Two steps at a time to the kitchen.

The sun pretended to be happy as she ate jam and bread. She lifted her backpack and like every morning before even the neighbors dogs had woken up she stepped outside and ran, all the way to the local park. One block from her house. With an excitement that surpassed finding treasure she frantically and awkwardly climbed the monkey bars like Cason had taught her a long time ago. Back when they told stories. Before he'd been away to sleep away camp.

Now there were scratches all along the rungs. But she grunted, cheeks puffing and huffing, until red faced and glorious she managed to swing her legs up and over so she sat on top of the rusted monkey bars.

She exhaled wildly and grinned.

She loved waiting. She always had. There was an excitement to waiting that she never grew tired of. Even for horrible things, waiting was part of the fun.

Waiting for the school bus was loads of fun.

Going to school…was a different thing. But she reminded herself that even for horrible things waiting was great.

It made her skin jump and she felt her shoes swing in front of her, victorious.

Two months ago she'd been a fifth grader. She didn't consider herself a sixth grader until June had gone by, even though she'd already been a sixth grader the last day of school. But she thought June sounded like a month of fifth grader's, pasty and claustrophobic. July yelled "Sixth grade!" at the top of its lungs without a care in the world.

When she was sure it was safe to call it, she walked home and told her mother "I'm a sixth grader now."

"You were a sixth grader a month ago," her mother said rubbing her forehead as she counted onions for dinner.

"I know YOU think I was, but now I really am" she said bouncing on her toes.

Her mother gave her a long look, "Shiloh I don't have time for this now…"

"Now it's legit "she said walking away.

She did not know what "Legit" meant; she'd heard a seventh grader say the word once and immediately liked it. She didn't know what it meant but it was worth it, leaving a confused mother behind and pretending she knew a special word.

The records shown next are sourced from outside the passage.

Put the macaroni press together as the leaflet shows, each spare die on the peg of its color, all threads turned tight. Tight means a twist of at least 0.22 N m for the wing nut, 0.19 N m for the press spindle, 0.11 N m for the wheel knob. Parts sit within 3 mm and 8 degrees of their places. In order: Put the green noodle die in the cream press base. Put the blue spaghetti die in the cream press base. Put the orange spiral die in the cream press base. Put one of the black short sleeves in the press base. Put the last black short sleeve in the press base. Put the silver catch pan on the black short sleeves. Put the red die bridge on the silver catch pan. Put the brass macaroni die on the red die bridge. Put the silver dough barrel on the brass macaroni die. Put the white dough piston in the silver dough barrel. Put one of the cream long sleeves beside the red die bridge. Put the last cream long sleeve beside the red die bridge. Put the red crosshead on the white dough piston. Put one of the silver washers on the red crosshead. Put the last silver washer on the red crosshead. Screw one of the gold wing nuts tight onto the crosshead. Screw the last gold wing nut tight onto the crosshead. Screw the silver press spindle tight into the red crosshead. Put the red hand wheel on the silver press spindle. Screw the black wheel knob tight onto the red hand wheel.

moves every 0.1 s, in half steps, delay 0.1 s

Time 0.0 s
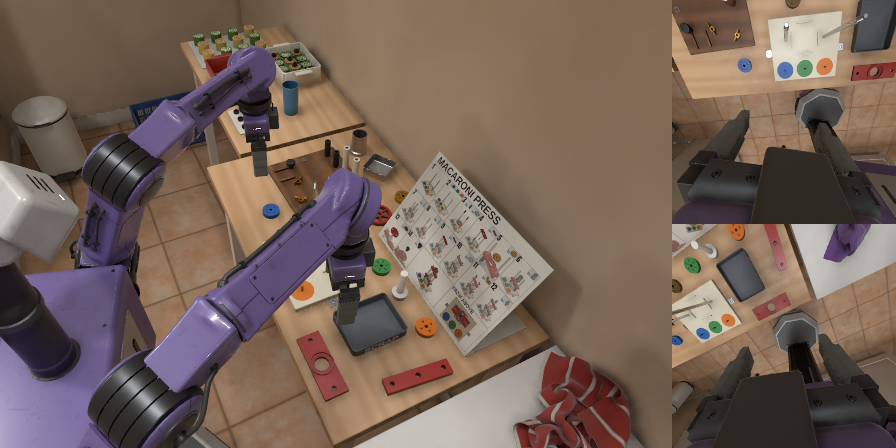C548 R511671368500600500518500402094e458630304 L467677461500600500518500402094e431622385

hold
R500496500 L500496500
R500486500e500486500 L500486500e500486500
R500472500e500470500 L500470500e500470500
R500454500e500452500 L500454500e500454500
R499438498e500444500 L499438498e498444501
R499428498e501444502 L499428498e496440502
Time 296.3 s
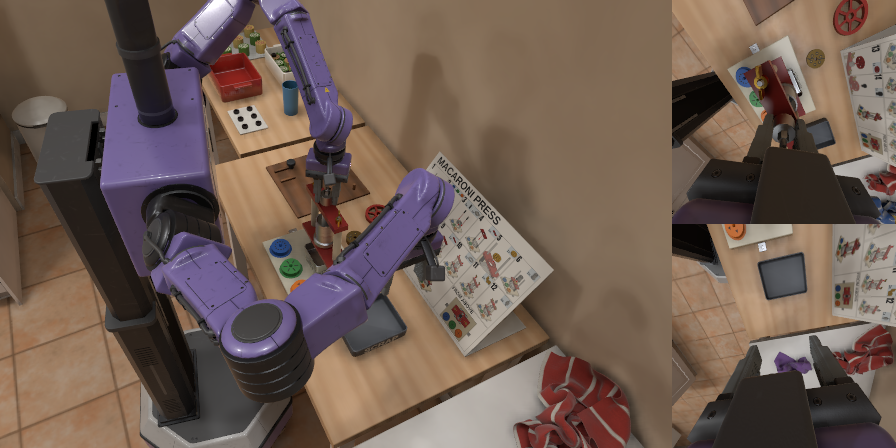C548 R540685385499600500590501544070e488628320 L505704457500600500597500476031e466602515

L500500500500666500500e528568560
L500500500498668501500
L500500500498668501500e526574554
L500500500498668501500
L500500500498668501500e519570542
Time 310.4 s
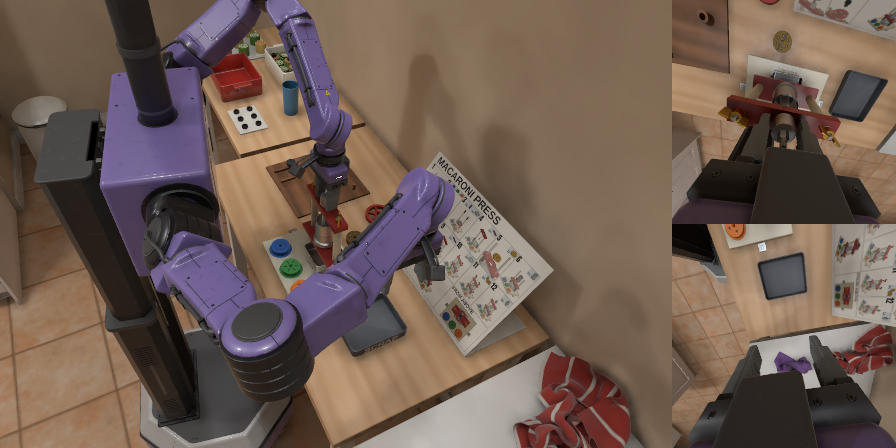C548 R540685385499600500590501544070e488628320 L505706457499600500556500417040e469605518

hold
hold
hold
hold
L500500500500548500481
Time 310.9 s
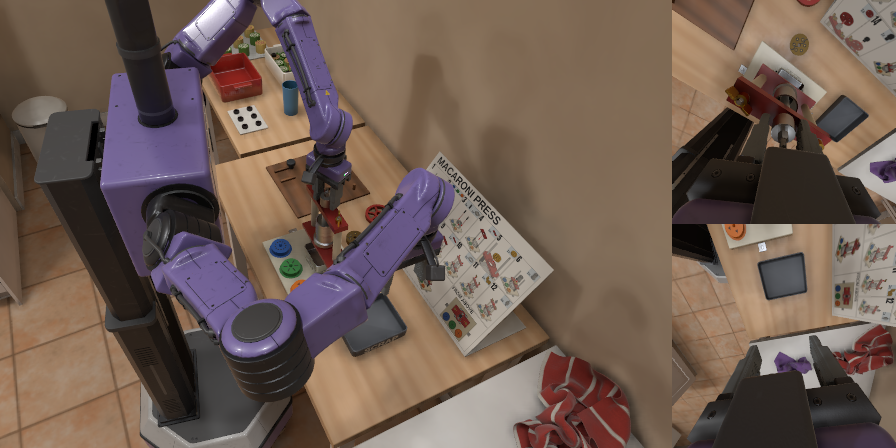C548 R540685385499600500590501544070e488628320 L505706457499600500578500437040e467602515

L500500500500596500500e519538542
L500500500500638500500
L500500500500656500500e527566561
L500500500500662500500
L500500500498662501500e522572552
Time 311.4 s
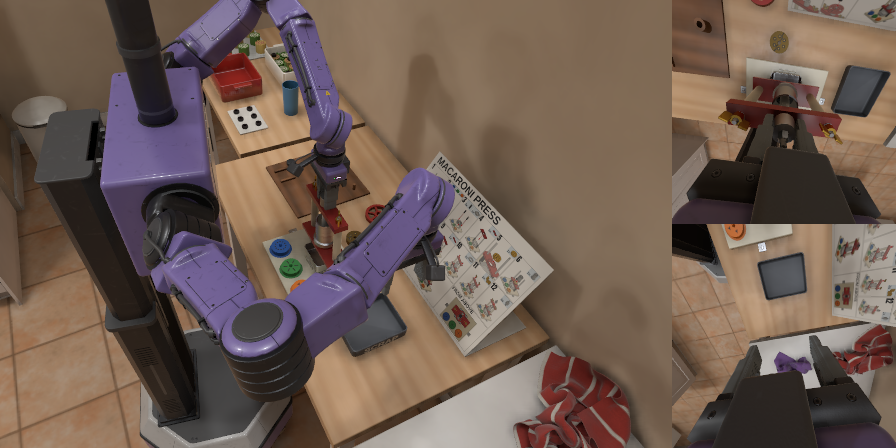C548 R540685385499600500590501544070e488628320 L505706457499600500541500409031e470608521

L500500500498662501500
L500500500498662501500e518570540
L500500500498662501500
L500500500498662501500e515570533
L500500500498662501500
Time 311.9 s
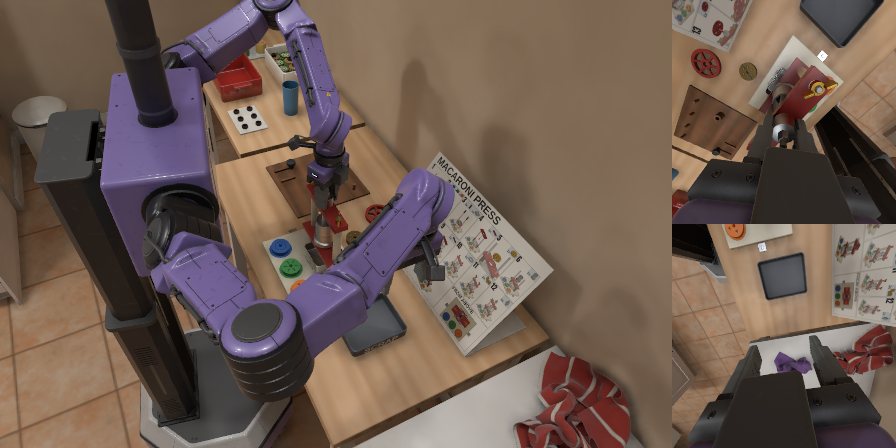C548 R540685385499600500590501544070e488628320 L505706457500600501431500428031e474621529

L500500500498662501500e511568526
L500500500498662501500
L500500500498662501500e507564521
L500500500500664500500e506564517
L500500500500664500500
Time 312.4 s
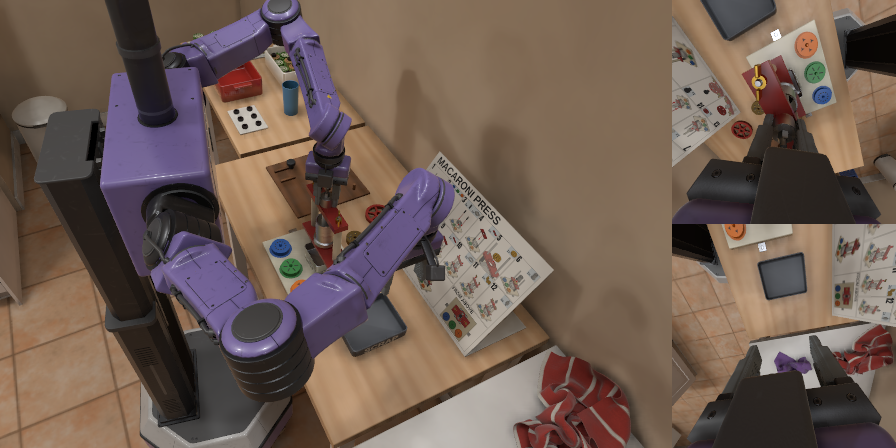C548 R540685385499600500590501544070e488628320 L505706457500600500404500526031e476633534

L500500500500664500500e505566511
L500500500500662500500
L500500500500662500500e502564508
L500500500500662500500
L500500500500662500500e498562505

She promptly walked into her room and filled it with paper, because now she would paint even more, well on her way to fill her room with drawings. Her first one, being a skull and crossbones with scarlet roses in the background. Her mother had torn it from the wall and thrown it in the trashcan, telling her she'd slap her should she put it up again.

She taped it back together and hung it higher on the wall. She wrote "Legit" in bold red across it.

Because that's what sixth graders do.

7:15 a.m.

There was a low rumbling, deep like waves crashing on pavement.

The school bus was here.

She jumped off, tearing through the sidewalk and skip-sprinting to the rumbles that grew louder with each stride. Her long sleeved jacket reached her fingertips and made it harder to run. She pushed it up to her elbows and ran faster.

Before Cason gets there, Before Cason gets there, Before Cason ge-

"Hey Stupid where the hell were you?!"

Too late.

The long arm crashed into her chest and scrunched up the front part of her jacket. She almost screamed in fright but calmed herself down enough to remember the bus was coming.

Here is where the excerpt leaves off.